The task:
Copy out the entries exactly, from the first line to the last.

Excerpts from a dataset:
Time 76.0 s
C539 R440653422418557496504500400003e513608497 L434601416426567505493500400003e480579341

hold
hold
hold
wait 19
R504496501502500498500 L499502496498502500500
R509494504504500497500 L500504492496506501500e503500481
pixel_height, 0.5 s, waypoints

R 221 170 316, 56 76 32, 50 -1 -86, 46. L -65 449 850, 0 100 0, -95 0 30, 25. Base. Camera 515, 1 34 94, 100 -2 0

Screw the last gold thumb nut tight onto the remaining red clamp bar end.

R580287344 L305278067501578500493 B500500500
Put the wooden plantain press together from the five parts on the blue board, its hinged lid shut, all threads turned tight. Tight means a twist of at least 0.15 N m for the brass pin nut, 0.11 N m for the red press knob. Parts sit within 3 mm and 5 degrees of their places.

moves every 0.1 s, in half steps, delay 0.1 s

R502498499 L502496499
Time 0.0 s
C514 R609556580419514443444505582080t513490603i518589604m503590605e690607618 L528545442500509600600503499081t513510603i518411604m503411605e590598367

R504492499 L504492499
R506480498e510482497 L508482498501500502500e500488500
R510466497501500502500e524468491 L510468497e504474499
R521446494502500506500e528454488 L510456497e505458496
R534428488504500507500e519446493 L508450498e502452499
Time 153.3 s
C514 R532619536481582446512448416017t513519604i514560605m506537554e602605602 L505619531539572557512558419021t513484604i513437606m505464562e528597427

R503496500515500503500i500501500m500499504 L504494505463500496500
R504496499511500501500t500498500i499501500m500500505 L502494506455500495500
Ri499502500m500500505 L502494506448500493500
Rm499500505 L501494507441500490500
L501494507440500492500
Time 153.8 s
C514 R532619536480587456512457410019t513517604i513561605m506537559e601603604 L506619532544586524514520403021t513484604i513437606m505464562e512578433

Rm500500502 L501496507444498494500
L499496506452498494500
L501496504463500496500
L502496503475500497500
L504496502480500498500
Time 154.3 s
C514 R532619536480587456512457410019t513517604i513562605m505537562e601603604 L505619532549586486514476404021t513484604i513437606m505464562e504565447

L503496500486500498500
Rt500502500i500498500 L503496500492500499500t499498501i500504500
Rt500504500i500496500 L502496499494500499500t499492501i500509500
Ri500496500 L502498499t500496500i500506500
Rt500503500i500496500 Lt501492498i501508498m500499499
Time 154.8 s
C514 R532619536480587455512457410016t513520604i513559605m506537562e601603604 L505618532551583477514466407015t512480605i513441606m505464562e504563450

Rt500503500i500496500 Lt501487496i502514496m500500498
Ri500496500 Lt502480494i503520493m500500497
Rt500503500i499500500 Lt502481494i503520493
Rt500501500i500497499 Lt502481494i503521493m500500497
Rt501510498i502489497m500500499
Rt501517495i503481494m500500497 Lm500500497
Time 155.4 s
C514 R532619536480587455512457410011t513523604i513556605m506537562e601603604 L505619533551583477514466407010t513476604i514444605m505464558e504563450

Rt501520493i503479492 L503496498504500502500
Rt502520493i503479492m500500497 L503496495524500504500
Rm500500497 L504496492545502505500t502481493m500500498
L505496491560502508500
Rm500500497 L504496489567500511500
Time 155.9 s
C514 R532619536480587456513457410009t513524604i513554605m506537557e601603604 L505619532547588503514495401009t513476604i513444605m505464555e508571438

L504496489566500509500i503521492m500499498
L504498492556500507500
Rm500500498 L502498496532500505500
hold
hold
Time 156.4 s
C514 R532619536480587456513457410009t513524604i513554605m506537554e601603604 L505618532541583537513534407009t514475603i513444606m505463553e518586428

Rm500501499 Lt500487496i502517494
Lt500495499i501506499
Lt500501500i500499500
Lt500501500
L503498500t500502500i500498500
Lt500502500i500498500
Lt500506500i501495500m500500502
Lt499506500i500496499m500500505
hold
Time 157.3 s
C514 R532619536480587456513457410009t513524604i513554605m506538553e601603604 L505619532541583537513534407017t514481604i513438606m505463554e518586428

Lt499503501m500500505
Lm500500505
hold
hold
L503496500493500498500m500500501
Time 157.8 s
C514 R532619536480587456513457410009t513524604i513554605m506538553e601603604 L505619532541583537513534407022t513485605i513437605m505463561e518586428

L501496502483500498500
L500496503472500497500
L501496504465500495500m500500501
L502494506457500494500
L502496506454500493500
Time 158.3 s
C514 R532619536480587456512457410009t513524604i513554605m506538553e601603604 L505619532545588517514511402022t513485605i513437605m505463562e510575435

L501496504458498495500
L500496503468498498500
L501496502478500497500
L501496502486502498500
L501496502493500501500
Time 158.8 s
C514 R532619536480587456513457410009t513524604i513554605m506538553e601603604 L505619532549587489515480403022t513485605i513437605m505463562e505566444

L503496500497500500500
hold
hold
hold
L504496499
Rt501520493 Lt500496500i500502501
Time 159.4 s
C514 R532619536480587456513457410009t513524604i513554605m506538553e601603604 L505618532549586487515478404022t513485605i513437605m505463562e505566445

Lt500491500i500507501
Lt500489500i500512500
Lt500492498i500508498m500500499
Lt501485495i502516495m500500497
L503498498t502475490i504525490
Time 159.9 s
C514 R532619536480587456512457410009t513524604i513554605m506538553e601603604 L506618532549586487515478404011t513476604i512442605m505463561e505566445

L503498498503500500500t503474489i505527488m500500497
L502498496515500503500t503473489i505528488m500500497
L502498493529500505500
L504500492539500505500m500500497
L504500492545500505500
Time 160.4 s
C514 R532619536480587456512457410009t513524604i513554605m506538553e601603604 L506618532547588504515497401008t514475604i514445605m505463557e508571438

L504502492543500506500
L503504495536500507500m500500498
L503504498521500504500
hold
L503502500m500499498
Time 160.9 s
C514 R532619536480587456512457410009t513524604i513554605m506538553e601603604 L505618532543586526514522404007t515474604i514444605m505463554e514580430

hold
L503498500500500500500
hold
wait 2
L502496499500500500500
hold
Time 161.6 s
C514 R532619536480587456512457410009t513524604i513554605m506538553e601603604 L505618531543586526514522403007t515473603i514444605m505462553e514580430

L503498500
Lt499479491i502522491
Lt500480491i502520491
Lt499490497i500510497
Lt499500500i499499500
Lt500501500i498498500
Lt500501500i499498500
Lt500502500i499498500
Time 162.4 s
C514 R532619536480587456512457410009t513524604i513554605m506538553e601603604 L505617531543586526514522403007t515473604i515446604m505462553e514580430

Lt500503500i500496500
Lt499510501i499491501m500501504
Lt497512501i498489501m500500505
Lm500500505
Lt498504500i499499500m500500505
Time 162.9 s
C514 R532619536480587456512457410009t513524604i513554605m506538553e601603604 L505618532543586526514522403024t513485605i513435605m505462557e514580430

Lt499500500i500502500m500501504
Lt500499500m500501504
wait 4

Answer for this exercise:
Time 76.0 s
C539 R440653422418557496504500400003e513608497 L434601416426567505493500400003e480579341

hold
hold
hold
wait 19
R504496501502500498500 L499502496498502500500
R509494504504500497500 L500504492496506501500e503500481
pixel_height, 0.5 s, waypoints

R 221 170 316, 56 76 32, 50 -1 -86, 46. L -65 449 850, 0 100 0, -95 0 30, 25. Base. Camera 515, 1 34 94, 100 -2 0

Screw the last gold thumb nut tight onto the remaining red clamp bar end.

R580287344 L305278067501578500493 B500500500
Put the wooden plantain press together from the five parts on the blue board, its hinged lid shut, all threads turned tight. Tight means a twist of at least 0.15 N m for the brass pin nut, 0.11 N m for the red press knob. Parts sit within 3 mm and 5 degrees of their places.

moves every 0.1 s, in half steps, delay 0.1 s

R502498499 L502496499
Time 0.0 s
C514 R609556580419514443444505582080t513490603i518589604m503590605e690607618 L528545442500509600600503499081t513510603i518411604m503411605e590598367

R504492499 L504492499
R506480498e510482497 L508482498501500502500e500488500
R510466497501500502500e524468491 L510468497e504474499
R521446494502500506500e528454488 L510456497e505458496
R534428488504500507500e519446493 L508450498e502452499
Time 153.3 s
C514 R532619536481582446512448416017t513519604i514560605m506537554e602605602 L505619531539572557512558419021t513484604i513437606m505464562e528597427

R503496500515500503500i500501500m500499504 L504494505463500496500
R504496499511500501500t500498500i499501500m500500505 L502494506455500495500
Ri499502500m500500505 L502494506448500493500
Rm499500505 L501494507441500490500
L501494507440500492500
Time 153.8 s
C514 R532619536480587456512457410019t513517604i513561605m506537559e601603604 L506619532544586524514520403021t513484604i513437606m505464562e512578433

Rm500500502 L501496507444498494500
L499496506452498494500
L501496504463500496500
L502496503475500497500
L504496502480500498500
Time 154.3 s
C514 R532619536480587456512457410019t513517604i513562605m505537562e601603604 L505619532549586486514476404021t513484604i513437606m505464562e504565447

L503496500486500498500
Rt500502500i500498500 L503496500492500499500t499498501i500504500
Rt500504500i500496500 L502496499494500499500t499492501i500509500
Ri500496500 L502498499t500496500i500506500
Rt500503500i500496500 Lt501492498i501508498m500499499
Time 154.8 s
C514 R532619536480587455512457410016t513520604i513559605m506537562e601603604 L505618532551583477514466407015t512480605i513441606m505464562e504563450

Rt500503500i500496500 Lt501487496i502514496m500500498
Ri500496500 Lt502480494i503520493m500500497
Rt500503500i499500500 Lt502481494i503520493
Rt500501500i500497499 Lt502481494i503521493m500500497
Rt501510498i502489497m500500499
Rt501517495i503481494m500500497 Lm500500497
Time 155.4 s
C514 R532619536480587455512457410011t513523604i513556605m506537562e601603604 L505619533551583477514466407010t513476604i514444605m505464558e504563450

Rt501520493i503479492 L503496498504500502500
Rt502520493i503479492m500500497 L503496495524500504500
Rm500500497 L504496492545502505500t502481493m500500498
L505496491560502508500
Rm500500497 L504496489567500511500
Time 155.9 s
C514 R532619536480587456513457410009t513524604i513554605m506537557e601603604 L505619532547588503514495401009t513476604i513444605m505464555e508571438

L504496489566500509500i503521492m500499498
L504498492556500507500
Rm500500498 L502498496532500505500
hold
hold
Time 156.4 s
C514 R532619536480587456513457410009t513524604i513554605m506537554e601603604 L505618532541583537513534407009t514475603i513444606m505463553e518586428

Rm500501499 Lt500487496i502517494
Lt500495499i501506499
Lt500501500i500499500
Lt500501500
L503498500t500502500i500498500
Lt500502500i500498500
Lt500506500i501495500m500500502
Lt499506500i500496499m500500505
hold
Time 157.3 s
C514 R532619536480587456513457410009t513524604i513554605m506538553e601603604 L505619532541583537513534407017t514481604i513438606m505463554e518586428

Lt499503501m500500505
Lm500500505
hold
hold
L503496500493500498500m500500501
Time 157.8 s
C514 R532619536480587456513457410009t513524604i513554605m506538553e601603604 L505619532541583537513534407022t513485605i513437605m505463561e518586428

L501496502483500498500
L500496503472500497500
L501496504465500495500m500500501
L502494506457500494500
L502496506454500493500
Time 158.3 s
C514 R532619536480587456512457410009t513524604i513554605m506538553e601603604 L505619532545588517514511402022t513485605i513437605m505463562e510575435

L501496504458498495500
L500496503468498498500
L501496502478500497500
L501496502486502498500
L501496502493500501500
Time 158.8 s
C514 R532619536480587456513457410009t513524604i513554605m506538553e601603604 L505619532549587489515480403022t513485605i513437605m505463562e505566444

L503496500497500500500
hold
hold
hold
L504496499
Rt501520493 Lt500496500i500502501
Time 159.4 s
C514 R532619536480587456513457410009t513524604i513554605m506538553e601603604 L505618532549586487515478404022t513485605i513437605m505463562e505566445

Lt500491500i500507501
Lt500489500i500512500
Lt500492498i500508498m500500499
Lt501485495i502516495m500500497
L503498498t502475490i504525490
Time 159.9 s
C514 R532619536480587456512457410009t513524604i513554605m506538553e601603604 L506618532549586487515478404011t513476604i512442605m505463561e505566445

L503498498503500500500t503474489i505527488m500500497
L502498496515500503500t503473489i505528488m500500497
L502498493529500505500
L504500492539500505500m500500497
L504500492545500505500
Time 160.4 s
C514 R532619536480587456512457410009t513524604i513554605m506538553e601603604 L506618532547588504515497401008t514475604i514445605m505463557e508571438

L504502492543500506500
L503504495536500507500m500500498
L503504498521500504500
hold
L503502500m500499498
Time 160.9 s
C514 R532619536480587456512457410009t513524604i513554605m506538553e601603604 L505618532543586526514522404007t515474604i514444605m505463554e514580430

hold
L503498500500500500500
hold
wait 2
L502496499500500500500
hold
Time 161.6 s
C514 R532619536480587456512457410009t513524604i513554605m506538553e601603604 L505618531543586526514522403007t515473603i514444605m505462553e514580430

L503498500
Lt499479491i502522491
Lt500480491i502520491
Lt499490497i500510497
Lt499500500i499499500
Lt500501500i498498500
Lt500501500i499498500
Lt500502500i499498500
Time 162.4 s
C514 R532619536480587456512457410009t513524604i513554605m506538553e601603604 L505617531543586526514522403007t515473604i515446604m505462553e514580430

Lt500503500i500496500
Lt499510501i499491501m500501504
Lt497512501i498489501m500500505
Lm500500505
Lt498504500i499499500m500500505
Time 162.9 s
C514 R532619536480587456512457410009t513524604i513554605m506538553e601603604 L505618532543586526514522403024t513485605i513435605m505462557e514580430

Lt499500500i500502500m500501504
Lt500499500m500501504
wait 4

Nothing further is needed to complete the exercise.